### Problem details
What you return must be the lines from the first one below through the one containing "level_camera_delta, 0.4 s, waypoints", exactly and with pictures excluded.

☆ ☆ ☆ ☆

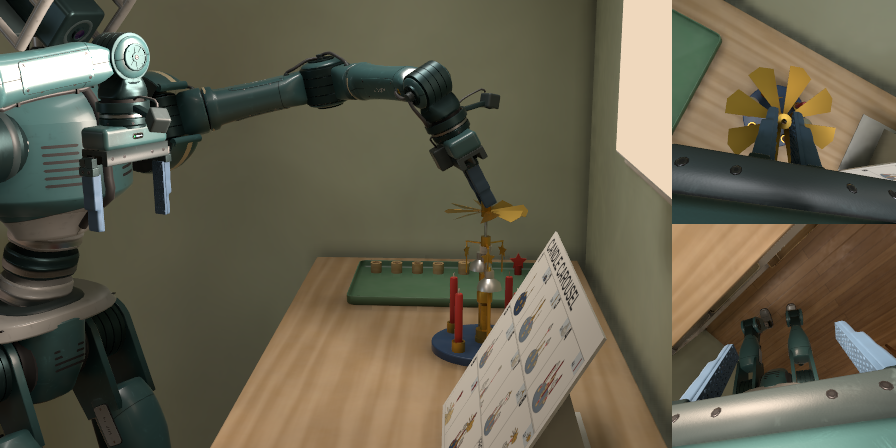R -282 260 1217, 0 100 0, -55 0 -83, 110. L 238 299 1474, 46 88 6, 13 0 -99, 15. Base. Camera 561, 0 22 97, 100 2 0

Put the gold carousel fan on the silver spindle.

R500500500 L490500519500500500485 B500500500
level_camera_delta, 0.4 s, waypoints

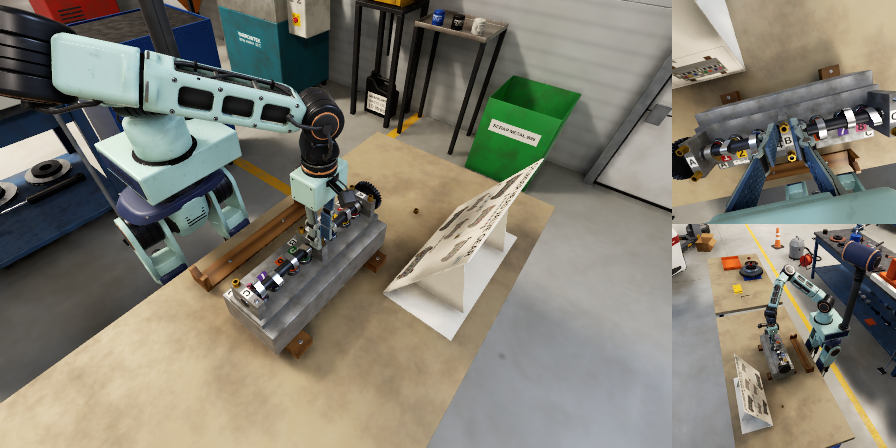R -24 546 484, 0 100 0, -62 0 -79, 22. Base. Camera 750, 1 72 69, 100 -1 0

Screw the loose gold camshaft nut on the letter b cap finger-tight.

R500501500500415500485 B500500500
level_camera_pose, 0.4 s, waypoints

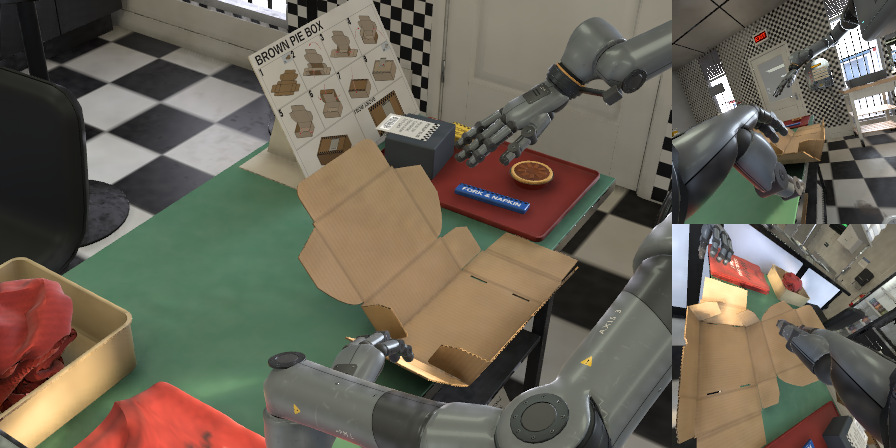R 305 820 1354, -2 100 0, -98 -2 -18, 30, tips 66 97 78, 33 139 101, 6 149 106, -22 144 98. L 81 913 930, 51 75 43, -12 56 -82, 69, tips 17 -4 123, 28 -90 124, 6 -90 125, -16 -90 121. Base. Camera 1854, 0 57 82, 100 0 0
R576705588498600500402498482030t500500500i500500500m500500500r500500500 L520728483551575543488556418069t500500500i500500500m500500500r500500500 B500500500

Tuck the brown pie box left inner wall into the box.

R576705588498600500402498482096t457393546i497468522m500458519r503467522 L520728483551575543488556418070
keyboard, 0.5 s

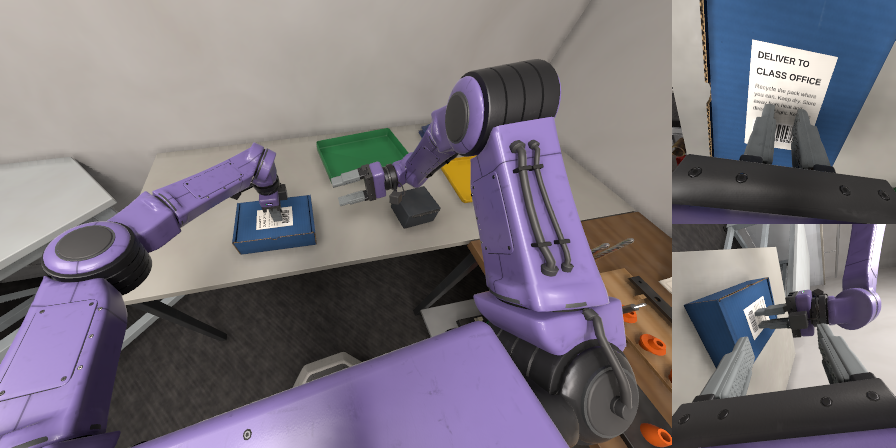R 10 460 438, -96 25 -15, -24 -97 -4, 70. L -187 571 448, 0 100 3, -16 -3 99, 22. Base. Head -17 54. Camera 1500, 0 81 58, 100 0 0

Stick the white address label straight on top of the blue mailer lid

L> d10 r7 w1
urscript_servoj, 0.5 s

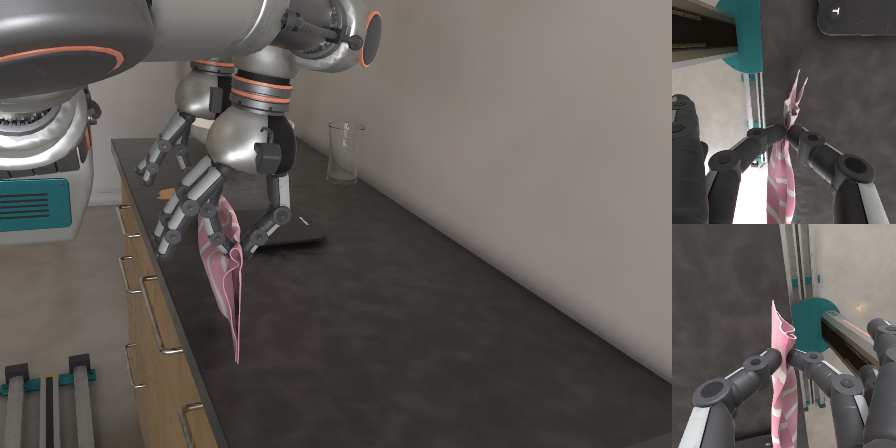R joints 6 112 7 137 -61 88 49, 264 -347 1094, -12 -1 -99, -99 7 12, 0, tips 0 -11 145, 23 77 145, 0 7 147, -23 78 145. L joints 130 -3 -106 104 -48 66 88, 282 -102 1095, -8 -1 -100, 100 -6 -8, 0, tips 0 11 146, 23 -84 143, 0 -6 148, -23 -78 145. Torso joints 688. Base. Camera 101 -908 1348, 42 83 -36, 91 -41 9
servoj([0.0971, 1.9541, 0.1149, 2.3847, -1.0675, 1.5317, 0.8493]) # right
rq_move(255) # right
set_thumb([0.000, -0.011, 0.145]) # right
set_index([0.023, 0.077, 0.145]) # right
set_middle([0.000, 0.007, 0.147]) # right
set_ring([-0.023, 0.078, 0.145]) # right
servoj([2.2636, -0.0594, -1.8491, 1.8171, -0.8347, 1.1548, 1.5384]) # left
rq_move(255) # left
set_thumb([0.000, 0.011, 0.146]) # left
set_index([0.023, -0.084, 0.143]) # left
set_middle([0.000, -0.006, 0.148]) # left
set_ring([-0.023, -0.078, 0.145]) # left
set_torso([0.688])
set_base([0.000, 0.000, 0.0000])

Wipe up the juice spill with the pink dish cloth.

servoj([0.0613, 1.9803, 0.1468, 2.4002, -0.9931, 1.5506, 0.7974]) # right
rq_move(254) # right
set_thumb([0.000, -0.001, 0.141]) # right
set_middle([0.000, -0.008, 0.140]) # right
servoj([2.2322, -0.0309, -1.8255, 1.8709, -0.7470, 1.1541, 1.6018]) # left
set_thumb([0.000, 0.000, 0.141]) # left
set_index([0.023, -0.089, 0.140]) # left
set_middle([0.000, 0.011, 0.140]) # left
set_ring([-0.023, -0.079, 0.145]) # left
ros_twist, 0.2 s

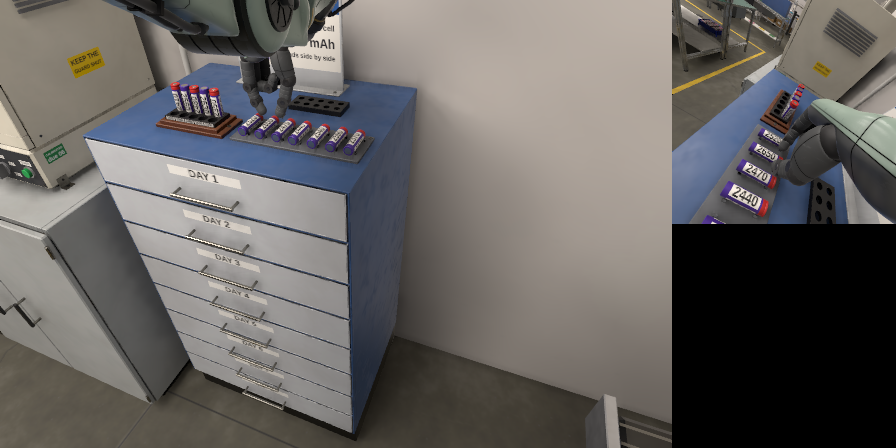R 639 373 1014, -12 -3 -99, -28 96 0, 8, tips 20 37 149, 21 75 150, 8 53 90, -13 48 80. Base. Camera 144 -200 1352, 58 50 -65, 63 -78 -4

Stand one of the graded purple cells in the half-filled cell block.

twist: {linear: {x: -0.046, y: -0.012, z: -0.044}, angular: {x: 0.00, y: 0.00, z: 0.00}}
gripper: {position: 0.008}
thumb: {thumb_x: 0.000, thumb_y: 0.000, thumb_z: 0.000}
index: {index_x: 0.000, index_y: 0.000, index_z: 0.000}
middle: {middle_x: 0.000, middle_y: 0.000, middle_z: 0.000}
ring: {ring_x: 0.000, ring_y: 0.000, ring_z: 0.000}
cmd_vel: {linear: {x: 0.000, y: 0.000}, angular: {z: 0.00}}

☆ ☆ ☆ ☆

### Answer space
R -282 260 1217, 0 100 0, -55 0 -83, 110. L 238 299 1474, 46 88 6, 13 0 -99, 15. Base. Camera 561, 0 22 97, 100 2 0

Put the gold carousel fan on the silver spindle.

R500500500 L490500519500500500485 B500500500
level_camera_delta, 0.4 s, waypoints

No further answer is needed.